Anna Rackard talks about her time spent at the Gnomon School of Visual Effects

Tuesday, July 7th, 2015

ANNA RACKARD recently received a bursary to attend the Digital Painting at the Gnomon School in LA.  Read more about Anna’s experience.

“I recently completed a 10 week part-time course in Digital Painting at the Gnomon School of Visual Effects in Los Angeles. ‘Gnomon’ specialises in computer graphics for careers in the entertainment industry, their courses range from beginner level to intermediate and advanced, with an emphasis on courses aimed at 3D visual effects and the gaming industries. They also run a limited number of online courses, these are ‘live’ online and therefore happen at inconvenient times if you live as far away as Ireland.

There were people from all over the world taking the class, but the majority were young American university graduates who were doing either a 2 year full time course in Digital Production or 3 year full time course in Entertainment Design and Digital Production. The Digital Painting class was just one module in their overall studies. I was the only person in the class who worked in film & television drama, most people’s interest seemed to be in the gaming industry and more specifically in character design.

My aim in doing the course was learn digital ‘environment’ painting skills, specifically relating to film & television drama. An important thing to point out here is, what we (in Europe) call concept illustration is more specifically called environment design in the US. The difference between them is ‘concept’ artists illustrate everything from robots, to props, vehicles, backgrounds etc. etc. Environment design/painting is only illustrating backgrounds/sets etc. This difference was a little confusing at first, especially when it came to looking for the right course.

The Digital Painting course I did was a very different from a standard painting/illustrating in photoshop course. The tutors there all work in the film or entertainment industry, so their approach, the workflow and short-cuts etc. are all specific to film, they know where the emphasis should be, what’s important in an illustration/design and what isn’t. Mood, lighting, scale, detail and realism are all important aspects of illustrating for film, and there is a specific approach to dealing with all of them.

All of the courses at Gnomon are booked online on (or after) a specific date and some of them book out extremely fast. The course I had originally planned on doing, Environment Design, had already booked out by the time I tried on the allotted day. A friend recently applied for a storyboarding course at Gnomon which sold out online in 3 minutes. Although I had been in regular contact with admissions at the college, this was not something they had warned me about. This application process makes things difficult when planning to travel from abroad, especially booking flights, accommodation and time off work etc. I did have a second choice course in mind, which luckily was available, so I would advise having a backup course if you are planning a trip. There is another school, the Concept Design Academy http://conceptdesignacad.com – they have an early enrolment process for international students.
Initially I was worried the Digital Painting course was not suited to what I wanted to learn, but once I explained to the tutor what I was specifically interested in, he tailored my coursework to suit my needs. Also although I considered myself reasonably familiar with Photoshop, I realised I needed to do some ‘catch-up’ and did an online course in my own time. There are lots of courses available on ‘Gumroad’ https://gumroad.com/collections/illustration-tutorials, on YouTube, and from the Gnomon website itself. You can buy individual downloadable DVDs from the Gnomon Workshop website, http://www.thegnomonworkshop.com/. If you are disciplined and can set yourself projects to do, so these tutorials can be very worthwhile.
The 3 hour weekly classes were taught by demonstrations on a large screen, and then we had coursework to do during the week. This is where the real learning happened, how much time I spent each week on the coursework had a direct impact on the level of progress I made. Aside from actually attending the class, the main benefit for me was being away from the distractions of work, and therefore having the time to focus on the coursework, That is the difference between doing an online course and being there in person, there is more motivation to ‘do’ when you are physically there.

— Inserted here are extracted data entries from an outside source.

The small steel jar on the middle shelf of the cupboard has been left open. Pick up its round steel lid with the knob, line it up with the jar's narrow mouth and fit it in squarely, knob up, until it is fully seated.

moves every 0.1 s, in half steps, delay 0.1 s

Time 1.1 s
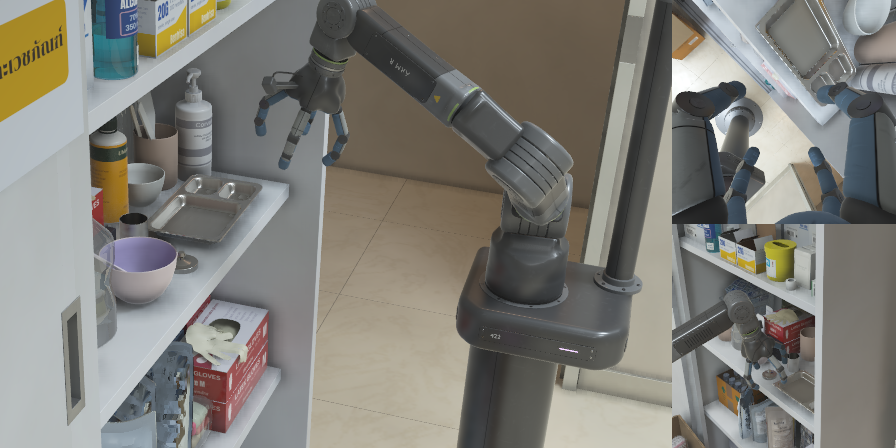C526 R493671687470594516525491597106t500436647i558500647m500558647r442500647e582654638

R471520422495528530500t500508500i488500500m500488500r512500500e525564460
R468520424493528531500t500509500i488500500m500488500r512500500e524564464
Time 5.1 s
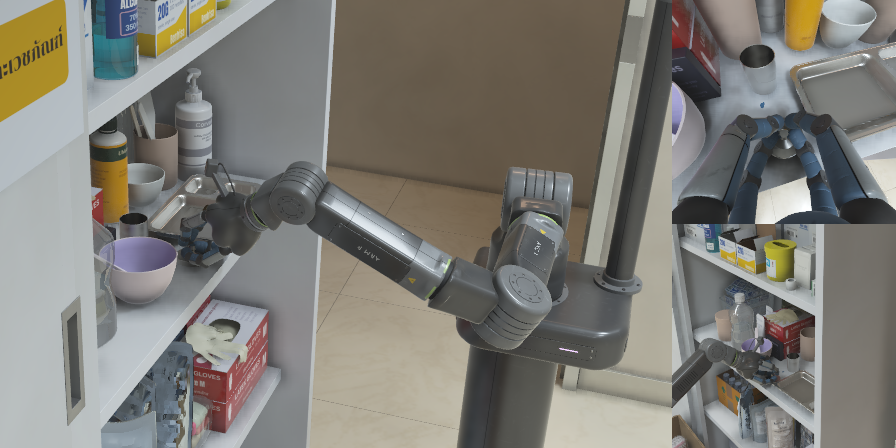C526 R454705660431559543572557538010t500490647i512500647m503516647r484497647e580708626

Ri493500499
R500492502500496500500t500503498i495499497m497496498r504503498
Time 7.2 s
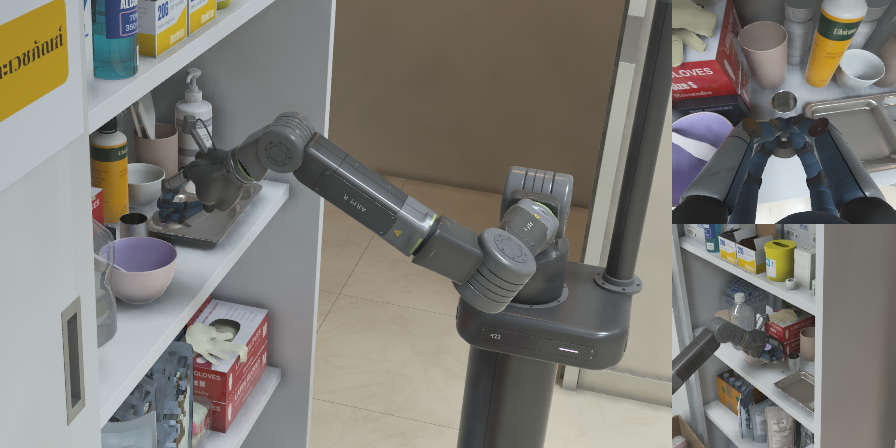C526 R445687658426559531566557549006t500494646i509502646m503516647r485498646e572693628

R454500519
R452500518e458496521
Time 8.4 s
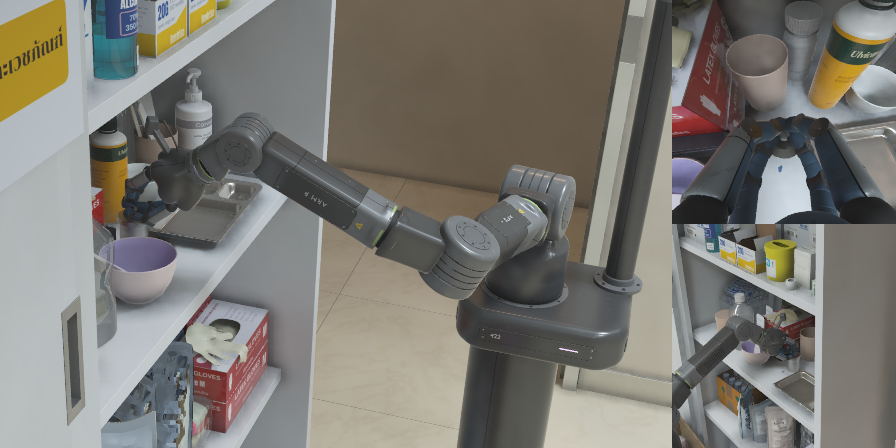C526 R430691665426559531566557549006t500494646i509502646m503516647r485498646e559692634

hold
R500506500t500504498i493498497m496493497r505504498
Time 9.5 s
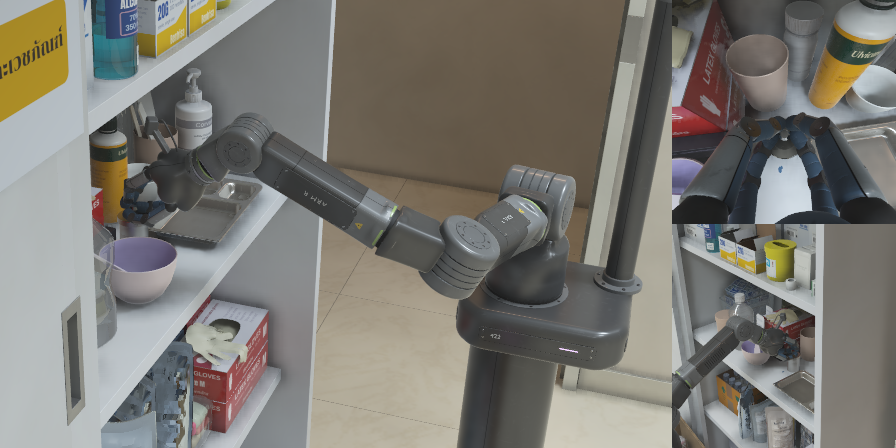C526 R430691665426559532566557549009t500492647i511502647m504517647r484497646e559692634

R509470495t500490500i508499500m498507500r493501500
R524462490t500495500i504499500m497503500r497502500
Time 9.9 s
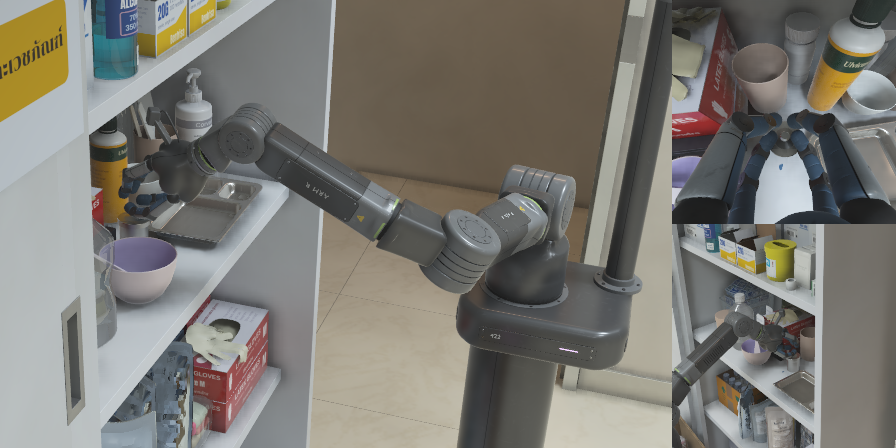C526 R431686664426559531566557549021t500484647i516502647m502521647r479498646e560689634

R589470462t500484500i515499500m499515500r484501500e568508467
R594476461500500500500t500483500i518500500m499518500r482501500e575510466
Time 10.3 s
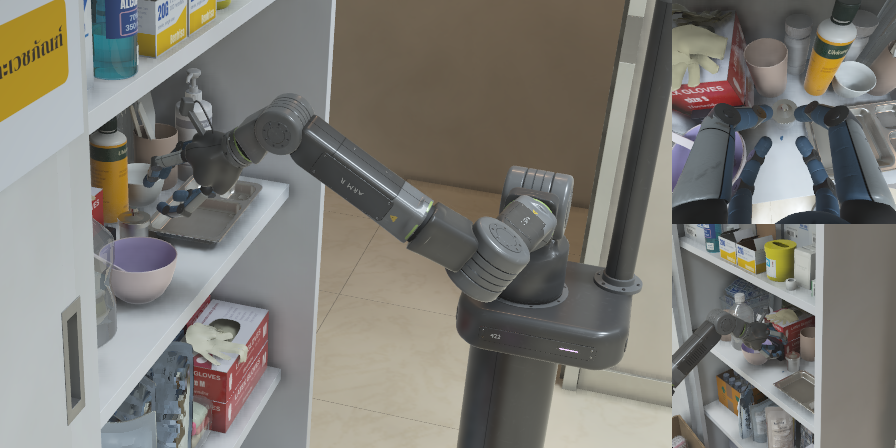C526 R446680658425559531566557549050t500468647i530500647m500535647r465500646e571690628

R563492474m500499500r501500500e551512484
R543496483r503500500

10 weeks is a considerably long time to take off work and also to live in Los Angeles which, with the current exchange rate, is not a cheap, I would not have been able to attend without assistance from Screen Training Ireland. Having done this course, I would say Los Angeles is the best place to find courses tailored so specifically to the film industry and also tutors who are used to working to the highest industry standards.

For anyone considering traveling to LA to study, whether it’s to specialize, improve existing skills, or learn completely new ones, I would recommend it! The 3 month visa waiver is the perfect fit, time-wise, Our tutor missed one class due to work commitments and an extra week was added on, so some flexibility at the end of the 10 weeks is also a good idea. Attending a second course at the same time would be very do-able, and a great use of time, doing 3 courses would be possible but would be a heavy workload. I would advise anyone considering attending any of the schools there to talk to admissions and get as much information as possible about the application process before booking”.